Question

How do you verify the identity $\sin \theta \tan \theta + \cos \theta = \sec \theta$ ?

Answer 1

Hint : Here, you are asked to verify an identity which includes the trigonometric ratios $\sin \theta$ , $\cos \theta$ , $\tan \theta$ and $\sec \theta$ . What you need to do here is to use all the material or precisely trigonometric properties and identities which involves the trigonometric ratios $\sin \theta$ , $\cos \theta$ , $\tan \theta$ and $\sec \theta$ . First you consider the left-hand side and try to simplify it. By simplifying what is meant is that you try to bring the left-hand side equal to the right-hand side.

Complete step by step solution:
So, first let us consider the left-hand side, in that too first consider the first term, $\sin \theta \tan \theta$. Let us keep the sine of $\theta$ as it is and manipulate tangents of $\theta$ . The tangent of any angle can be written as sine of that angle divided by the cosine of that angle, mathematically, we have
$\tan A = \dfrac{{\sin A}}{{\cos A}}$ .
Take $A = \theta$ and substitute in the above identity of tangent, we get
$\tan \theta = \dfrac{{\sin \theta }}{{\cos \theta }}$ .
Now, substitute this value of tangent of $\theta$ in the first term. We will get
$\sin \theta \tan \theta = \sin \theta \left( {\dfrac{{\sin \theta }}{{\cos \theta }}} \right) \\\ \sin \theta \tan \theta = \dfrac{{{{\sin }^2}\theta }}{{\cos \theta }} \;$
So, we have the left-hand side as
$\dfrac{{{{\sin }^2}\theta }}{{\cos \theta }} + \cos \theta$ . We need to simplify this further.
Two fractions can be added together if the denominator of both the fractions are equal. So, we multiply and divide the second term $\cos \theta$ by $\cos \theta$ . We get $\cos \theta = \cos \theta \left( {\dfrac{{\cos \theta }}{{\cos \theta }}} \right) = \dfrac{{{{\cos }^2}\theta }}{{\cos \theta }}$ . You can see that both the terms have a denominator as $\cos \theta$ and hence can be added.

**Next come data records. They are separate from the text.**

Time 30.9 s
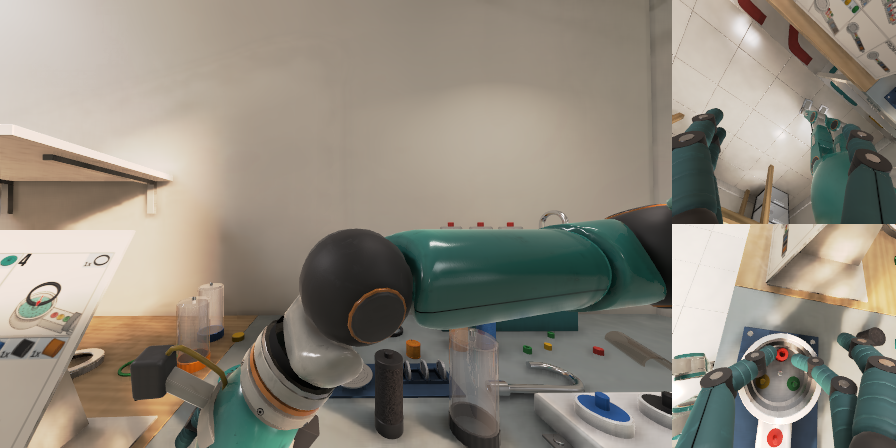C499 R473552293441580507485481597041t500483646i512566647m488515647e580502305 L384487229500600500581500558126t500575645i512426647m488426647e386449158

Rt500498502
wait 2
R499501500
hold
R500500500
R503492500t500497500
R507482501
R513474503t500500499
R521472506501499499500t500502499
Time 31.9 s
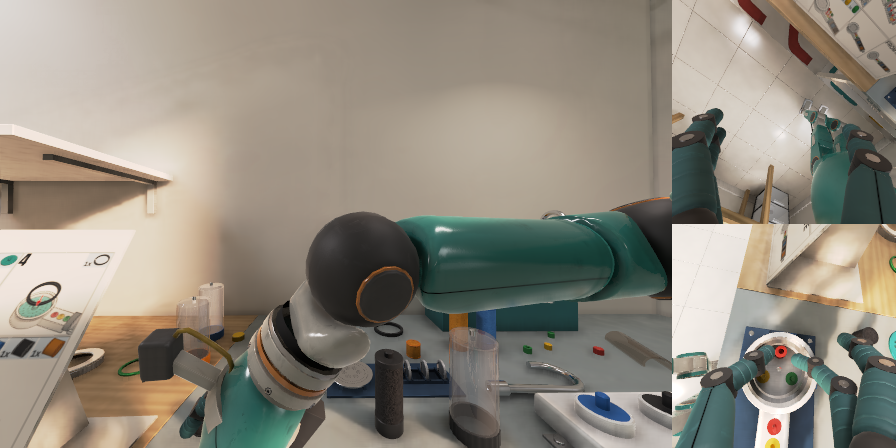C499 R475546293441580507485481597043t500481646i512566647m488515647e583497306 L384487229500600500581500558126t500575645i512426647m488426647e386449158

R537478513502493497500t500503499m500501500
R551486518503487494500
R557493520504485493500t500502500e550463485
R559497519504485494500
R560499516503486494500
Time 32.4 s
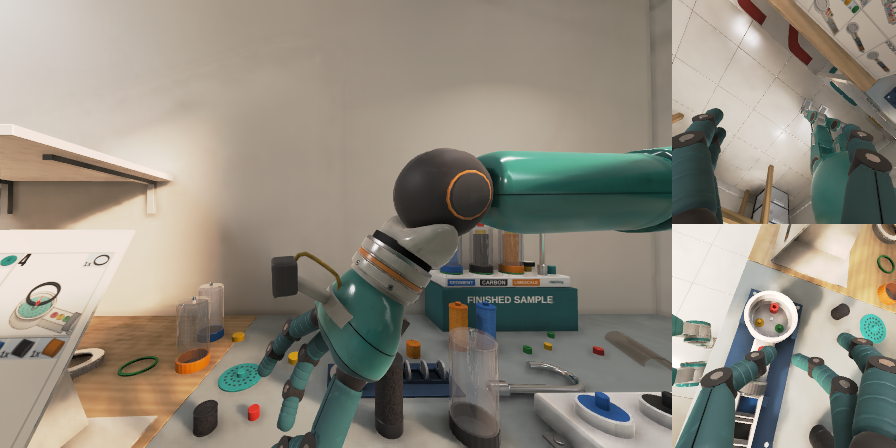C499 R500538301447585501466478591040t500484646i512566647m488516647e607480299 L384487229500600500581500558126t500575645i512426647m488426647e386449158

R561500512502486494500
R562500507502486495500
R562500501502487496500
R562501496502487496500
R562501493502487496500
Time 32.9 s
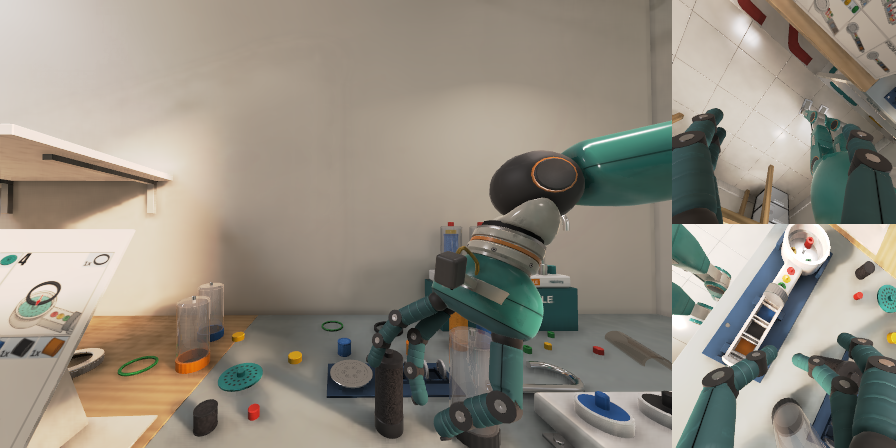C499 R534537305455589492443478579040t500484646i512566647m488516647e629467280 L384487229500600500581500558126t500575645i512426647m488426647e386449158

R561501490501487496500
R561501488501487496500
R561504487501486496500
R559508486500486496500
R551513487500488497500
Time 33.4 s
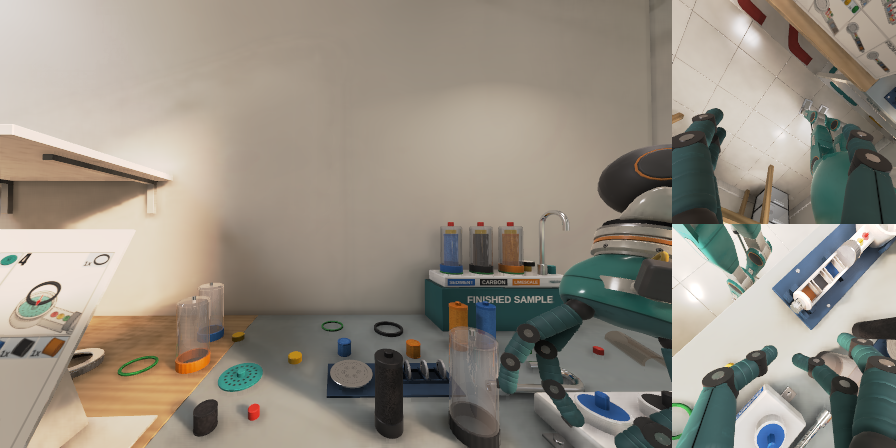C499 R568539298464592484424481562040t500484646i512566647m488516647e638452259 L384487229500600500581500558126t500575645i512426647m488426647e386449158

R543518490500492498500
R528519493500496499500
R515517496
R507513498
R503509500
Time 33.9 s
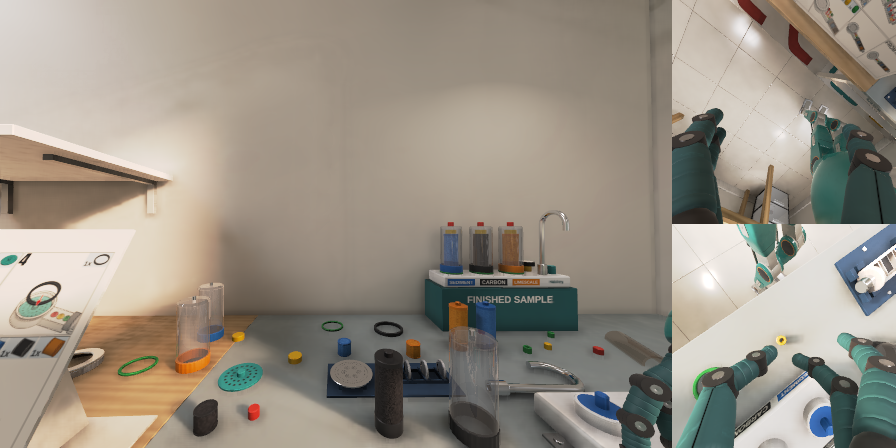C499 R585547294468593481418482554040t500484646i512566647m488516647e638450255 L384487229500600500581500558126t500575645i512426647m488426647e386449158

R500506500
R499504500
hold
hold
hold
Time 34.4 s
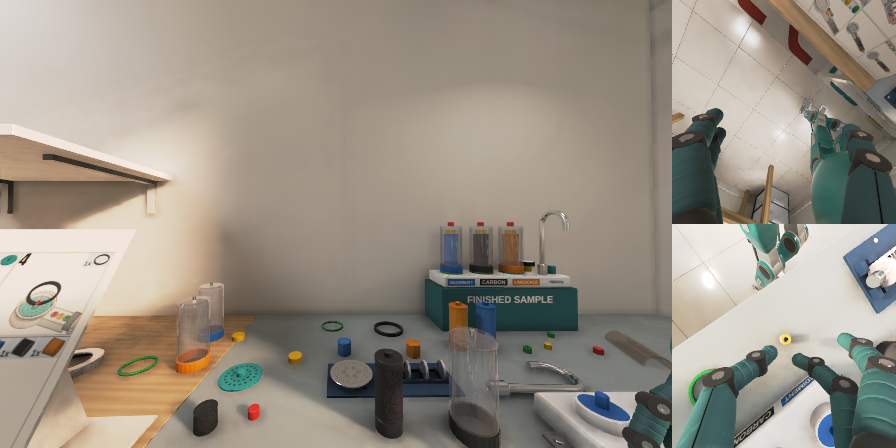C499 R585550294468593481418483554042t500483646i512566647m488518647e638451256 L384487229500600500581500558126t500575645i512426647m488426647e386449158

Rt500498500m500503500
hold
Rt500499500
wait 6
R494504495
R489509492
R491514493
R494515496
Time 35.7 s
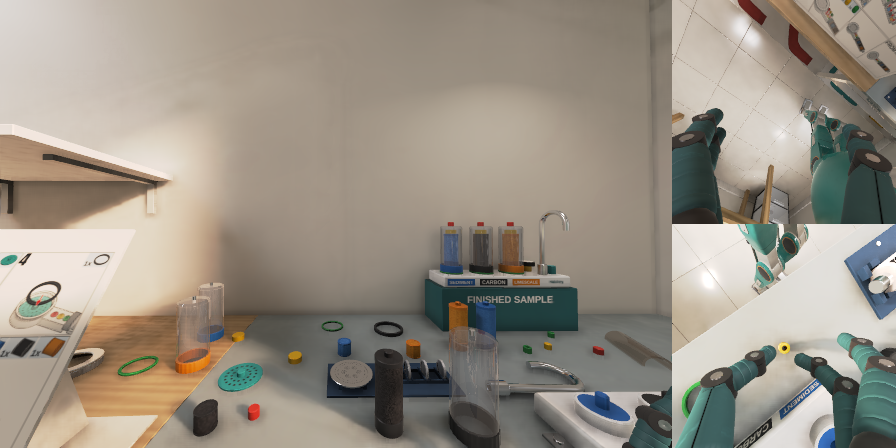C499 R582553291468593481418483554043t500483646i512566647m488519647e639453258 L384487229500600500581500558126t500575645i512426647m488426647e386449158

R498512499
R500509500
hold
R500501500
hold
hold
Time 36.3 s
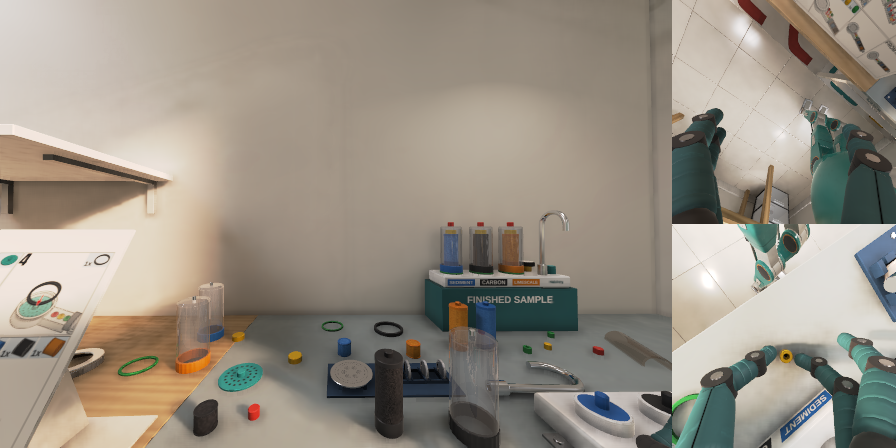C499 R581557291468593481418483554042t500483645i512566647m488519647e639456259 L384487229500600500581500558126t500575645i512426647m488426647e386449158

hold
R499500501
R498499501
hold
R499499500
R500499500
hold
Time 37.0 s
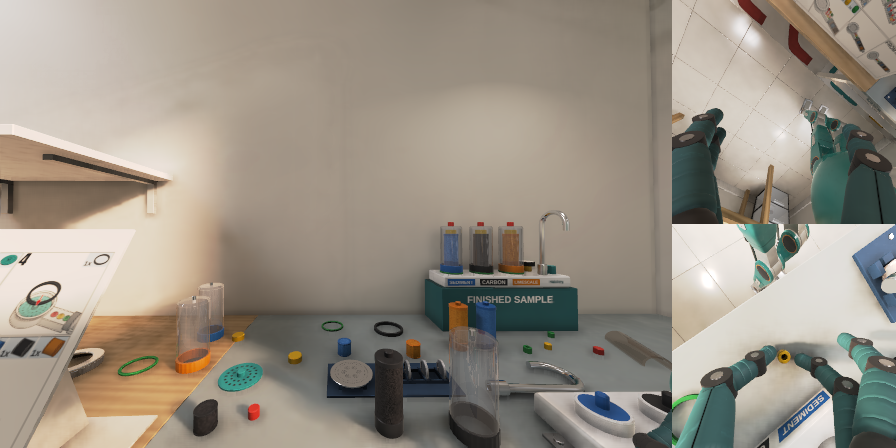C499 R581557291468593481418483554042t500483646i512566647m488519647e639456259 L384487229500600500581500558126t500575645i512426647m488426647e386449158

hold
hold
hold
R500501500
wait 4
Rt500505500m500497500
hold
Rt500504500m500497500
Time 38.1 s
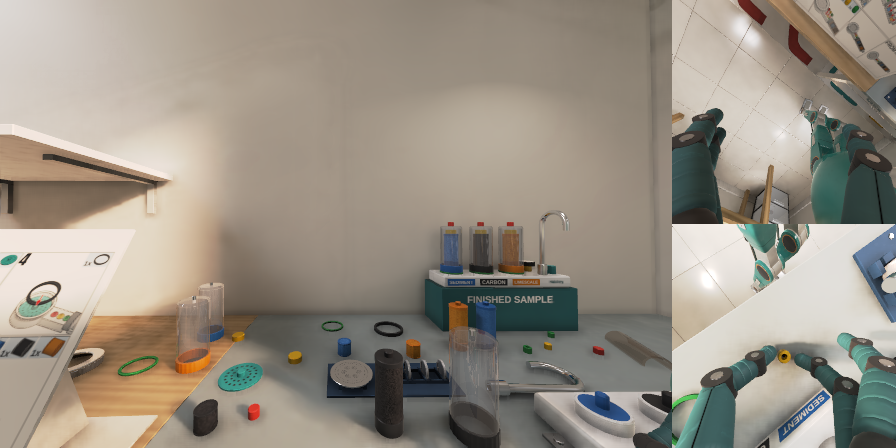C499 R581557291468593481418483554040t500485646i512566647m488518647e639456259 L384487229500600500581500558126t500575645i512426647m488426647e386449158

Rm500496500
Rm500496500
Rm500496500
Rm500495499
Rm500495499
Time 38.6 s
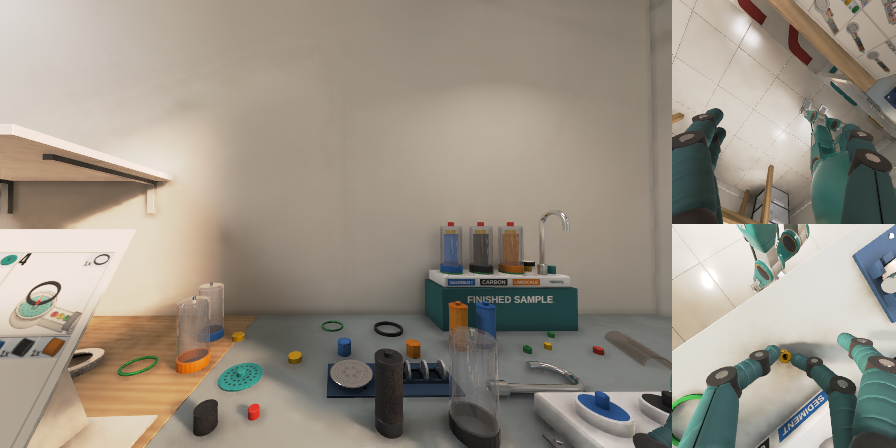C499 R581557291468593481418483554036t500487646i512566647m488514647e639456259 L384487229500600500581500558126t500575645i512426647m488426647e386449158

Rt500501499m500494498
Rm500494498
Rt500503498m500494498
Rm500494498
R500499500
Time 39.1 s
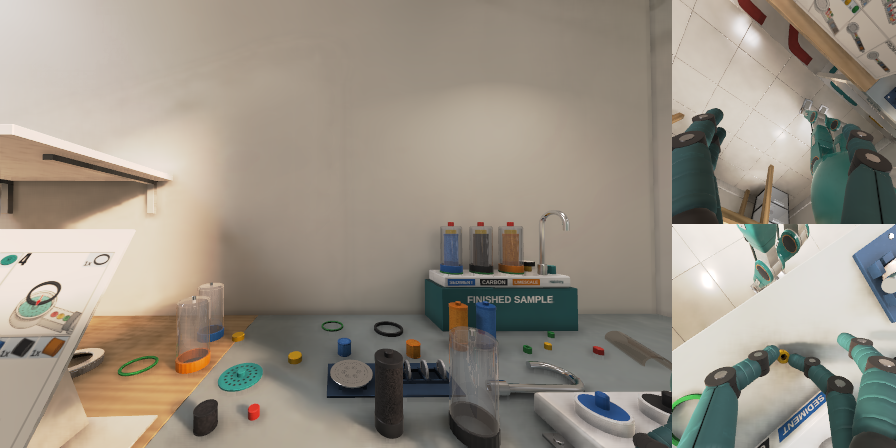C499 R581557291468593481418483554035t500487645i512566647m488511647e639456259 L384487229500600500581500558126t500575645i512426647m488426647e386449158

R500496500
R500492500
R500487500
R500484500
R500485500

$$\Rightarrow \dfrac{{{{\sin }^2}\theta }}{{\cos \theta }} + \cos \theta = \dfrac{{{{\sin }^2}\theta }}{{\cos \theta }} + \dfrac{{{{\cos }^2}\theta }}{{\cos \theta }} \\\ \Rightarrow \dfrac{{{{\sin }^2}\theta }}{{\cos \theta }} + \cos \theta = \dfrac{{{{\sin }^2}\theta + {{\cos }^2}\theta }}{{\cos \theta }} \;$$

Now, the sum of squares of sine and cosine of an angle is equal to one, mathematically, we have ${\sin ^2}\theta + {\cos ^2}\theta = 1$. We substitute this value in the above simplified version of the left-hand side.
$\Rightarrow \sin \theta \tan \theta + \cos \theta = \dfrac{1}{{\cos \theta }}$ .
Also, the inverse of cosine of any angle is equal to secant of that angle and hence, finally we get
$\sin \theta \tan \theta + \cos \theta = \sec \theta$ .
Hence proved $\sin \theta \tan \theta + \cos \theta = \sec \theta$ , identity verified.
So, the correct answer is “ $\sin \theta \tan \theta + \cos \theta = \sec \theta$ ”.

Note : Whenever you are asked to verify or prove any trigonometric equation or identity, you need to use all the properties that can be used here in order to simplify any one side of the equation and somehow bring it equal to the other side. You need to memorize the properties used this solution, such as inverse of cosine is equal to secant, ${\sin ^2}\theta + {\cos ^2}\theta = 1$, $\tan \theta = \dfrac{{\sin \theta }}{{\cos \theta }}$ . Use these properties appropriately to find the solution which is required.